What is arguably the very last bastion of totally free speech is once again under assault by the world’s tyrants, as the United Nations is now eying regulation of the Internet – as though it was in need of being regulated.
Why? It’s an age-old story.
Leaders of authoritarian regimes the world over hate the free flow of information that is disseminated via the Internet.
They hate the fact that they no longer have a monopoly on ideas and opinion within their own country. They see notions of freedom and liberty as a threat.
They despise any medium that undermines their grip on power. And their regimes are heavily represented in the U.N., of which the United States (once considered the bastion of liberty and freedom) is the largest contributor.

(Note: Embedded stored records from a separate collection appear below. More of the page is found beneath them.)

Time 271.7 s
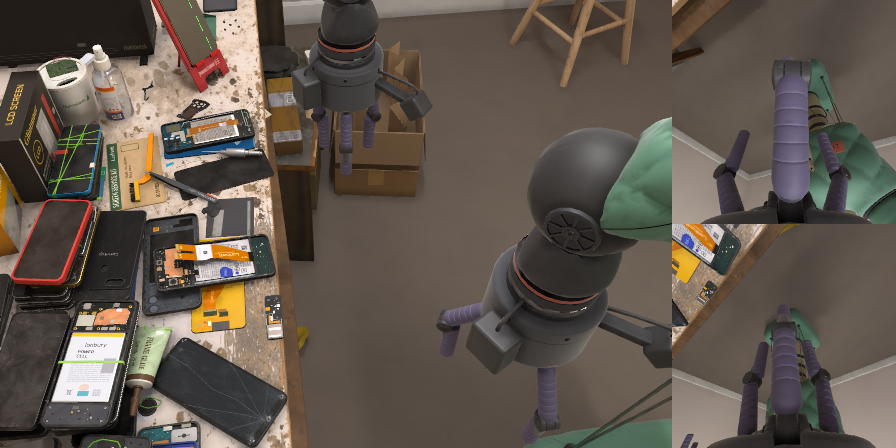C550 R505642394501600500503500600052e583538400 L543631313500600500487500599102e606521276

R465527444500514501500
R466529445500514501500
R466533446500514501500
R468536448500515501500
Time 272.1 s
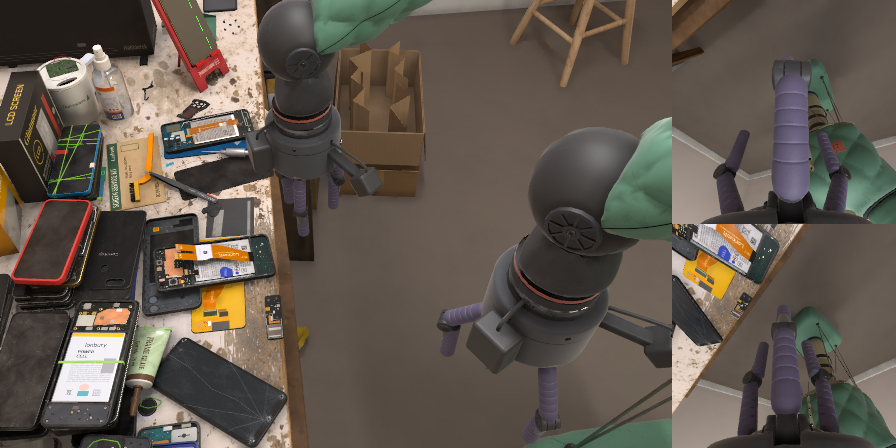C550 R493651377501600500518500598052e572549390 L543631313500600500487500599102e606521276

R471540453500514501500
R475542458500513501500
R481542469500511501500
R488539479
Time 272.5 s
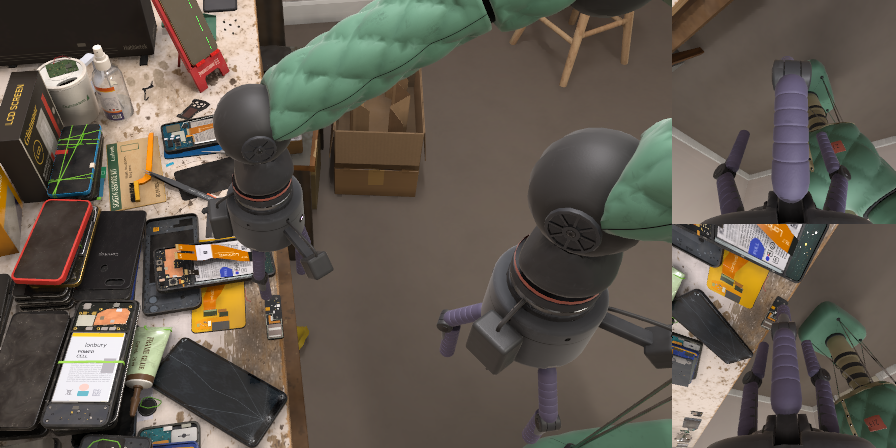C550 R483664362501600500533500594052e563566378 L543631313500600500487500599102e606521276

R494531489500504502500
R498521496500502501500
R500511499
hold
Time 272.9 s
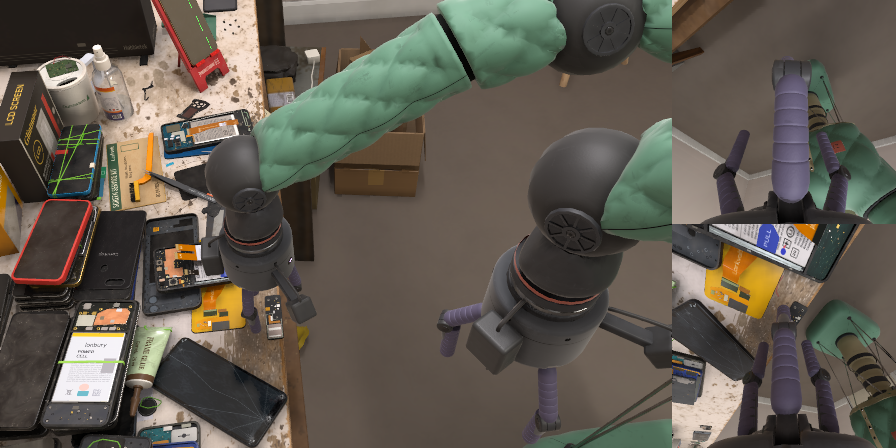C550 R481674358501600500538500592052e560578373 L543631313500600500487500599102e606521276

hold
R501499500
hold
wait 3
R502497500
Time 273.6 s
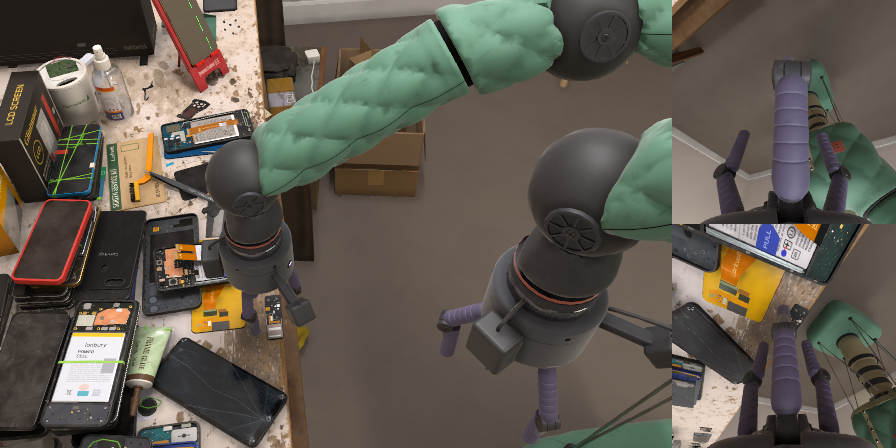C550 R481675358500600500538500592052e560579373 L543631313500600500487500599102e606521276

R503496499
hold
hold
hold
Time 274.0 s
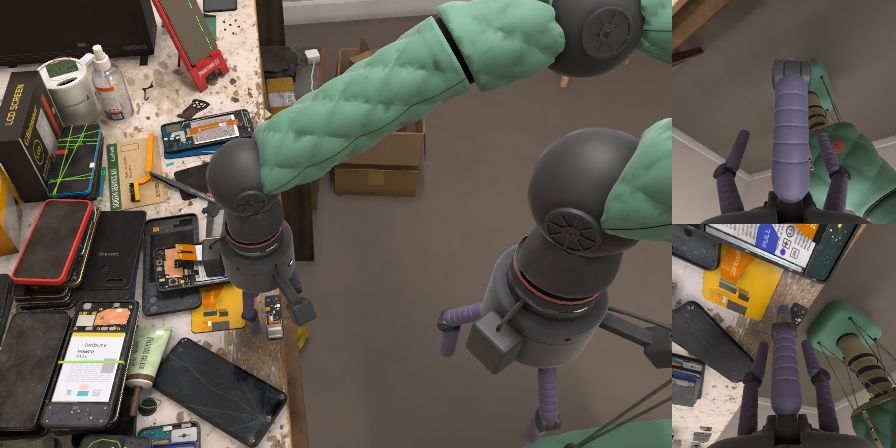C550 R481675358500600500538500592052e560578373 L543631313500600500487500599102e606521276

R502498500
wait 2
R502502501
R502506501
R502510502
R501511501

“Who runs the Internet? For now, the answer remains no one, or at least no government, which explains the Web’s success as a new technology. But as of next week, unless the U.S. gets serious, the answer could be the United Nations,” reports The Wall Street Journal.Next week the United Nations’ International Telecommunications Union will meet in Dubai to figure out how to control the Internet. Representatives from 193 nations will attend the nearly two week long meeting.
Many of the U.N.’s 193 member states oppose the open, uncontrolled nature of the Internet. Its interconnected global networks ignore national boundaries, making it hard for governments to censor or tax. And so, to send the freewheeling digital world back to the state control of the analog era, China, Russia, Iran and Arab countries are trying to hijack a U.N. agency that has nothing to do with the Internet.For more than a year, these countries have lobbied an agency called the International Telecommunications Union to take over the rules and workings of the Internet. Created in 1865 as the International Telegraph Union, the ITU last drafted a treaty on communications in 1988, before the commercial Internet, when telecommunications meant voice telephone calls via national telephone monopolies.
The self-regulating Internet means no one has to ask for permission to launch a website, and no government can tell network operators how to do their jobs. The arrangement has made the Internet a rare place of permissionless innovation. Regimes such as Russia and Iran also want an ITU rule letting them monitor Internet traffic routed through or to their countries, allowing them to eavesdrop or block access.